Silver broke through critical trend line support and lacks upward momentum.  I am impressed, however, with the inexpensive call options available in the market and recommend an inter-market hedge by buying gold puts and silver calls.  This strategy would require a couple of months in time on the options for an effective volatility play.  Alternatively for the more aggressive bear trader, you could sell silver futures and buy calls as protection (for example, sell one silver futures at $7.00 and buy two August 720 calls for $500, then roll into September calls when the August's go off the board).  The daily volatility can easily provide winners on both sides if you keep your strike prices close and keep your time frames tight.  All the silver to $50 prayers for Hunt Brother Part Two out there isn't going to help this market.

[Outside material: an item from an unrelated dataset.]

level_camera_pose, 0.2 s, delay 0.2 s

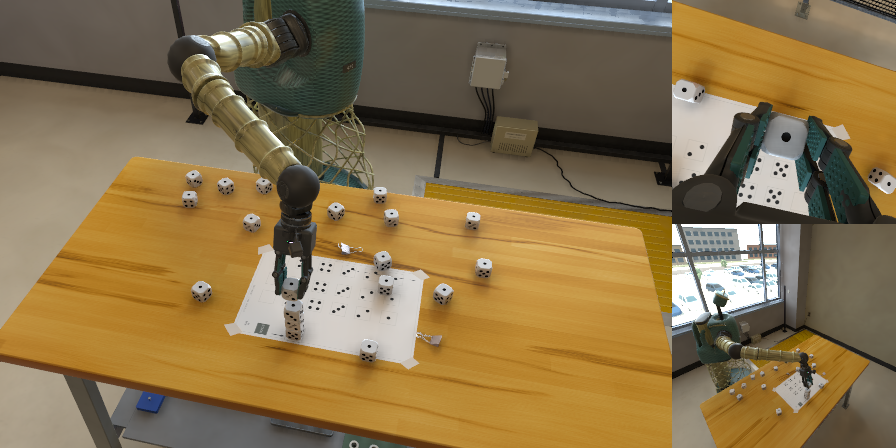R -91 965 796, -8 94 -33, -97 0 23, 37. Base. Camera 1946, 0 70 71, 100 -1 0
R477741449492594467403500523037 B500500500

There have been times over the past couple of years where all the sellers in silver evaporate and short covering rallies ensue.  For example the last run to $8.50 had that feel - like you couldn't pay someone enough to sell their silver.  But the sellers came back, on the heels of a gold failure, and I haven't felt that nervousness since.  When silver makes several intraday recoveries from 20 cent down moves and also holds onto a couple of 20 cent up days I might get bullish, but until then silver is a sell.

If I may interrupt myself for a brief aside on silver.  I listen to all types of customers and traders who hoard physical silver and gold and for the most part they fall into one of two camps.  The first camp falls for the chaos theory and thinks currency is for suckers and raw and precious metals will be the future because the world as we know it is coming to an end.  The second camp says a shortage of physical deliverable silver will cause a rush to the market for delivery thereby igniting an explosive surge in silver prices.  There is a part of me that can empathize with the first argument because the world is getting seemingly more screwed up every day, and the idea of our impending doom has a growing argument.  Nevertheless I stopped the acid trip a long time ago and I can't for second wager my financial well being on the egocentric view that this will happen in my lifetime or my family's.  As for the second argument, about the shortage, you are missing a big piece of the puzzle.  Those that bite on this viewpoint see the ever declining inventory and increasing usage of raw metals through the US inventory reports that are freely available to public.  And, after your E=MC2 calculation, you figured out that we will eventually run out of the stuff.  Of course, everyone else sees the same thing you see so you must be telling yourself at this point that it is only a matter of time before the market wakes up and smells the coffee, right?  Not to burst your bubble, but huge hoarders of physical silver like Warren Buffet, Bill Gates, Michael Dell, George Soros, etc. don't keep their metal in US storage and are not required to report it.  So, the moral of this story is looks can be deceiving and what appears to be a shortage is more like a squeeze in the making - which, by the way, is not such a bad thing for you silver bulls out there.  But a squeeze like that doesn't mean you need to have physical possession of silver - you will be just fine with your undeliverable futures contract at $20/oz because even if they can't deliver you will get paid.  If you don't believe me call the exchange and ask them yourself.  Meanwhile you are missing out on leverage, short term plays, option protection and/or speculation - all the while paying a nice transaction premium and delivery and storage costs, all just to show your buddies your coin collection - but I digress.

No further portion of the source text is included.